San Francisco restaurants open kitchens to refugee chefs
The Refugee food Festival a joint initiative of the United Nations Refugee Agency and a French nonprofit.
UNITED STATES.- San Francisco’s Tawla restaurant, Muna Anaee powdered her hands with flour and gently broke off a piece of golden dough to prepare bread eaten in Iraq, the country she fled with her family.
Anaee was preparing more than 100 loaves for diners Wednesday night as part of a program that lets refugees aspiring to be chefs work in professional kitchens.
The Refugee Food Festival — a joint initiative of the United Nations Refugee Agency and a French nonprofit, Food Sweet Food — started in Paris in 2016 and came to the U.S. for the first time this year, with restaurants in New York participating as well. The establishments’ owners turn over their kitchens to refugee chefs for an evening, allowing them to prepare sampling platters of their country’s cuisine and share a taste of their home.

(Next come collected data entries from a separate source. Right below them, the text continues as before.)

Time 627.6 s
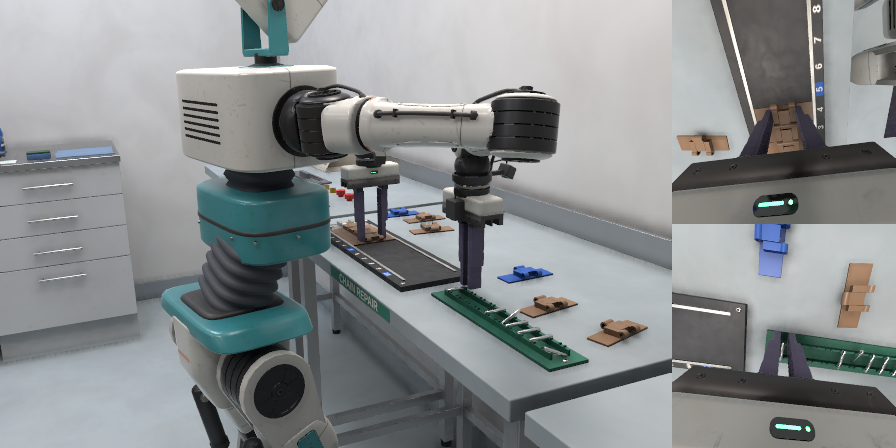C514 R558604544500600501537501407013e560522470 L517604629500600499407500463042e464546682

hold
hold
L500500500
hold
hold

Restaurants in 12 cities outside the U.S. are taking part in the program this month.
“It’s been a big dream to open a restaurant,”said Anaee, 45, who now has a green card.
Anaee was among five refugees chosen to showcase their food in San Francisco — each at a different restaurant and on a different night, from Tuesday through Saturday. Organizers say the goal is to help the refugees succeed as chefs and raise awareness about the plight of refugees worldwide.

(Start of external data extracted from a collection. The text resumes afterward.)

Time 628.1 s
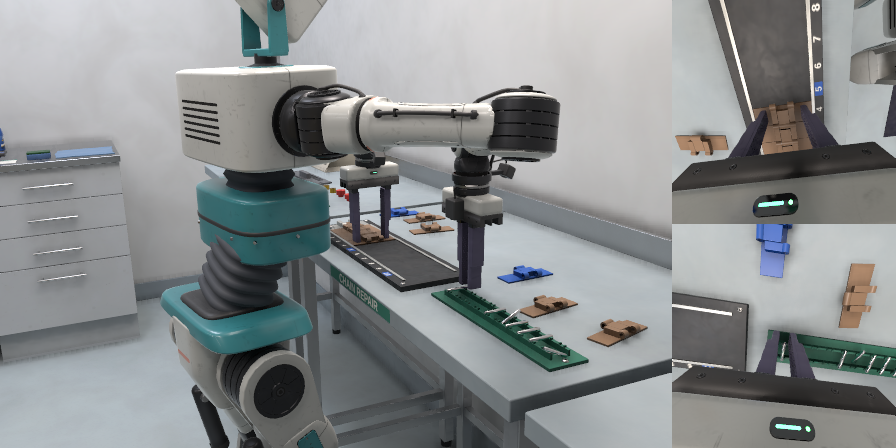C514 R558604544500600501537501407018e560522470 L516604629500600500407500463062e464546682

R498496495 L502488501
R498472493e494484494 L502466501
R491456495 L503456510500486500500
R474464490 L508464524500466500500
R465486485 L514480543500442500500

It’s important to “really get to know these refugees and their personal stories,” said Sara Shah, who brought the event to California after seeing it in Belgium.
Anaee and her husband and two children left Baghdad in 2013 over concerns about terrorism and violence. She worked as a kindergarten teacher in Iraq, not a chef, but was urged to pursue cooking as a career by peers in an English class she took in California after they tasted some of her food.
Azhar Hashem, Tawla’s owner, said hosting Anaee was part of the restaurant’s mission to broaden diners’ understanding of the Middle East — a region that inspires some of its dishes.
“Food is the best — and most humanizing — catalyst for having harder conservations,” she said.
The four other aspiring chefs serving food in San Francisco are from Myanmar, Bhutan, Syria and Senegal.